Katsura K, Sugihara H, Nakai S, Fujita S
Department of Pathology, Kyoto Prefectural University of Medicine, Japan.
Cancer Genet Cytogenet. 1996 Sep;90(2):146-53. doi: 10.1016/s0165-4608(96)00066-0.
To trace the sequence of numerical chromosomal aberrations during tumor progression of colorectal tumors, we studied intratumoral heterogeneity of chromosomal copy number by a combined fluorescence in situ hybridization (FISH) and ploidy analysis. We used six formalin-fixed paraffin-embedded tumors of which the mucosal lesions were preserved. Nuclear suspensions were made from the tumor tissues that were scraped from several small regions in 100 micron thick sections. Copy number of chromosomes 1, 7, 17, and 18 were examined by FISH with centromeric repetitive probes. DNA ploidy was monitored by cytofluorometry, and was correlated to the chromosomal copy number on the smear slides of identical nuclear suspension from each tumor portion. All the tumors examined included the DNA-diploid regions in the mucosa, where cancer cells commonly showed monosomy 18 and/or trisomy 7. These chromosomal changes may be quite common early events before the occurrence of DNA-aneuploidy in the development of colorectal tumors. Three out of the 6 tumors included near-tetraploid (3.6-4.1C) cells in deeper invasive regions. Chromosomal constitution of DNA-aneuploid cells was suggested to derive from that of DNA-diploid cells through ploidy duplication with or without additional loss or gain of chromosomes.
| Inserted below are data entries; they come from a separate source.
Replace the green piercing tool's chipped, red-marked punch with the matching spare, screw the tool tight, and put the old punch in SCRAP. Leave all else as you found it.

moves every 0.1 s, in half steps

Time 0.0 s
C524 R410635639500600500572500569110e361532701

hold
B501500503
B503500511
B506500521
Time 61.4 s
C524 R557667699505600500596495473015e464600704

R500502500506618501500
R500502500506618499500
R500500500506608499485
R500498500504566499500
为了追踪结直肠癌肿瘤进展过程中染色体数目异常的序列,我们通过荧光原位杂交(FISH)和倍性分析相结合的方法研究了肿瘤内染色体拷贝数的异质性。我们使用了6个福尔马林固定石蜡包埋的肿瘤,其黏膜病变得以保留。从100微米厚切片的几个小区域刮取的肿瘤组织制成核悬液。使用着丝粒重复探针通过FISH检测1、7、17和18号染色体的拷贝数。通过细胞荧光测定法监测DNA倍性,并将其与来自每个肿瘤部分的相同核悬液涂片上的染色体拷贝数相关联。所有检测的肿瘤在黏膜中都包含DNA二倍体区域,其中癌细胞通常表现为18号染色体单体和/或7号染色体三体。这些染色体变化可能是结直肠癌发生过程中DNA非整倍体出现之前相当常见的早期事件。6个肿瘤中有3个在更深的浸润区域包含近四倍体(3.6 - 4.1C)细胞。DNA非整倍体细胞的染色体组成被认为是通过倍性加倍从DNA二倍体细胞衍生而来,可能伴有或不伴有额外的染色体丢失或增加。